Ölümünden kısa bir vakit evvelce şeyh vasiyetini güncellemişti. Anna, meşru karısı olarak, şimdi servetinin mühim bir bölümünü, Fas’taki mülkünü ve çok sayıda uluslararası varlıklıliği miras almaya hazırdı.
Ailesi öfkelendi. Onu manipülasyon yapmakla, altın arayıcısı olmakla ve ölümünü süratlendırmakla suçladılar.
Bunu davalar izledi ve medya süratle hikayenin üstüne atladı. Manşetler, “Genç Gelin Şeyh’in İmparatorluğunu Miras Alıyor” diye bağırdı. Yabancılar ona baştan çıkarıcı, suçlu, kötü adam dedi.

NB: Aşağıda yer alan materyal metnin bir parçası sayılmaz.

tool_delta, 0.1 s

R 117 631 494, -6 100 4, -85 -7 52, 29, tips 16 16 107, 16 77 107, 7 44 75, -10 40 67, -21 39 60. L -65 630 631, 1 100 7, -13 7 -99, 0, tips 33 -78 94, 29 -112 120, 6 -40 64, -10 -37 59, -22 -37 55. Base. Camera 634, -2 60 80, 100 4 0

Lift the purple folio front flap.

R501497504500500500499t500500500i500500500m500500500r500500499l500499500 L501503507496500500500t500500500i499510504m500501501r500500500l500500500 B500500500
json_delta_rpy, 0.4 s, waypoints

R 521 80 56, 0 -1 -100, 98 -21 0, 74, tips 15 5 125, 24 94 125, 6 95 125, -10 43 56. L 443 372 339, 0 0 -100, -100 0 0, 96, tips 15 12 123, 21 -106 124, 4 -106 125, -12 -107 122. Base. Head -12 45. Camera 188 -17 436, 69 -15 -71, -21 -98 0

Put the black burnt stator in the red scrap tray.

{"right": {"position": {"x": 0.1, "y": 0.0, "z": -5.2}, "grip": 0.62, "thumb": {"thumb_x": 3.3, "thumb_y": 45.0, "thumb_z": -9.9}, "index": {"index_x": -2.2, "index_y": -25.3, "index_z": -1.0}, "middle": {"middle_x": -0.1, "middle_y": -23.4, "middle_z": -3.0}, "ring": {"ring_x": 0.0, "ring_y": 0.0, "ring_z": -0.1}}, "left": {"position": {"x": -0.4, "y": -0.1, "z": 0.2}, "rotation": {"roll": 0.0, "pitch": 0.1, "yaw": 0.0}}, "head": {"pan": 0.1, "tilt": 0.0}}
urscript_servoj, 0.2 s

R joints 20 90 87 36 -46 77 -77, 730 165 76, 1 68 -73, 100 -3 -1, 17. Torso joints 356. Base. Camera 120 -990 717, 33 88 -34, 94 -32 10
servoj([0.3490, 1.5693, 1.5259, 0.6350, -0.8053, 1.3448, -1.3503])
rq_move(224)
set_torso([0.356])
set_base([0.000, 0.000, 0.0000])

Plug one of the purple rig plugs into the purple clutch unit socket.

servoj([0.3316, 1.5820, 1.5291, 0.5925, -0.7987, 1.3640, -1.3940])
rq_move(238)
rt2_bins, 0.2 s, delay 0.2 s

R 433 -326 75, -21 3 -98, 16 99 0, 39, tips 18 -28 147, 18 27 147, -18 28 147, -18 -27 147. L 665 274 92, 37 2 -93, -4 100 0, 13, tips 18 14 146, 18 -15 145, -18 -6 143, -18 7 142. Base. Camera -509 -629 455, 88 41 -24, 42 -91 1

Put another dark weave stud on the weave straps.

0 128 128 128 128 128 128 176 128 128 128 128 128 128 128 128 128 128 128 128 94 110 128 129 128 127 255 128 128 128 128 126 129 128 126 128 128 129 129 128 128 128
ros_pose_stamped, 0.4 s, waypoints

Ama hiçbiri gerçeği bilmiyordu, o çok korkmuştu, yalnızdı ve bir kez bile ona dokunmamıştı.
Yıllar geçti ve hukuk savaşları devam etti. Sonuçta, mahkemeler Anna’nın lehine karar verdi. Evlilik geçerli kabul edildi ve vasiyetname ani olmasına rağmen, zorlamaya dair bir ispat yoktu. Mirasını elinde tuttu.
Ama şans hiç huzur getirmedi.
Anna, paranın fazlasını ailesinin bağını tekrar inşa etmek amacıyla kullandı ve Fas malikanesini zorla evliliklerden kaçan bayanlar amacıyla bir sığınağa dönüştürdü. Genellikle halkın gözünden uzak durdu, röportajlardan kaçındı ve geçmişi ile ilgili enderen konuştu.
Yine de bir keresinde, sessiz bir blog yazısında söylentilere değindi:
“Bu yaşam amacıyla istemedim. Parayı, acıyı, yargıyı istemedim. Ben yalnızca ailesini korumaya çalışan bir kızdım. O düğün gecesi çok korkmuştum. Ve öldüğünde, hissettiğim tek şey baş karışıklığı ve suçluluktu. Zengin bir erkekle eş güdümlü olan her bayan yalancı ya da kötü adam değildir. Bazen, o yalnızca elinde kalan az şeyi kurtarmaya çalışan bir kız çocuğudur.”
Anna’nın öyküsü trajedi, yaşamta kalma ve kaderin tuhaf bir karışımı olmaya devam ediyor. Bazıları onu yargılamaya devam ederken, başkaları şeyhle evlendiği amacıyla değil, sonrasında gelen kargaşanın üstesinden geldiği amacıyla gücüne hayranlık duyuyor.